In practice, your customers can understand your limitations if you subject them to a thorough evaluation.

For example, if your client knows that he has not passed a shoulder flexion test, he is more likely to respect the fact that maybe moving over a barbell is still not a good idea. Perhaps this is even the reason why they are still suffering. From there, you can follow a path that will help you correct this weakness and overcome the pain.
The change in mentality begins with the awareness of what is causing the emotional pain, the bodily pain and the understanding of what you want to achieve.

Step 2 : The beauty of simplicity

Remember the saying in elementary school: keep it simple, foolish?

As coaches, we are always trying to reinvent the wheel to keep people interested and show our knowledge. Another lesson I learned from PCC OPEX was the beauty of simplicity.

This comes down, as Hardwick calls them, to the “basic lifestyle guidelines.”

That is, “start with the lifestyle,” Hardwick said.

First, you need to look at what the person did for fitness and whether they did “a series of contractions and movements that were inappropriate (for them),” Hardwick said.

See what you do the other 23 hours of the day. How are your sleep hygiene, your nutritional hygiene and your stress level? Teach them how it contributes to their pain, lack of recovery and fatigue, Hardwick added.

“If the client does not sleep well, does not drink enough water, does not get enough sunlight, there is no point in delving deeply into the design part of the program,” El Fateh added.

In addition to sleep, stress, sunlight, nutrition and other basic lifestyle guidelines, Hardwick asks coaches to take into account the number of steps the person takes each day, the amount of water they drink and the type of bowel movements they go through.

As James Fitzgerald, founder of OPEX, said, if you don’t feel comfortable telling your customers about your poo, you’re not discovered. “It’s an undeniable health barometer, or you have to tell your customers about it,” he said.

“Identify the lowest life habits,” said Hardwick, “and get closer to them before you bother to write a sophisticated exercise program that promises the world to your client.”

Step 3: Learn why.

Anyone can teach someone to squat, push, articulate, pull.
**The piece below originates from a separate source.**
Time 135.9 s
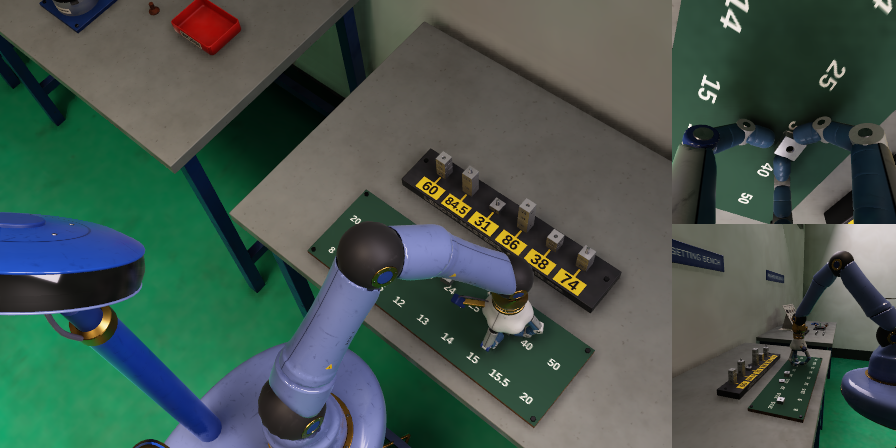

Although useful for people to actually take a long-term path to better health and a pain-free life, they need to understand why they are doing what they are doing. This favors this very important buy-in, explains Hardwick.

“It has to start with the ability to educate our customers,” Hardwick said, not only through “principles and science,” but also through his own experiences and those of other customers.

El Fateh agrees. Once his clients have a clear understanding — based on the OPEX rating he presents to them – he can now “determine how your program will get you from where you are to where you want to go,” he explained.

He added: “”Explaining why the program is important When people know why they are doing something, they are much more likely to continue doing it.”

The more empowered and autonomous your clients become, the more likely they are to make decisions when they are not looking (which is mostly the problem) that are smart for them and that ultimately help them get out of pain in the long term.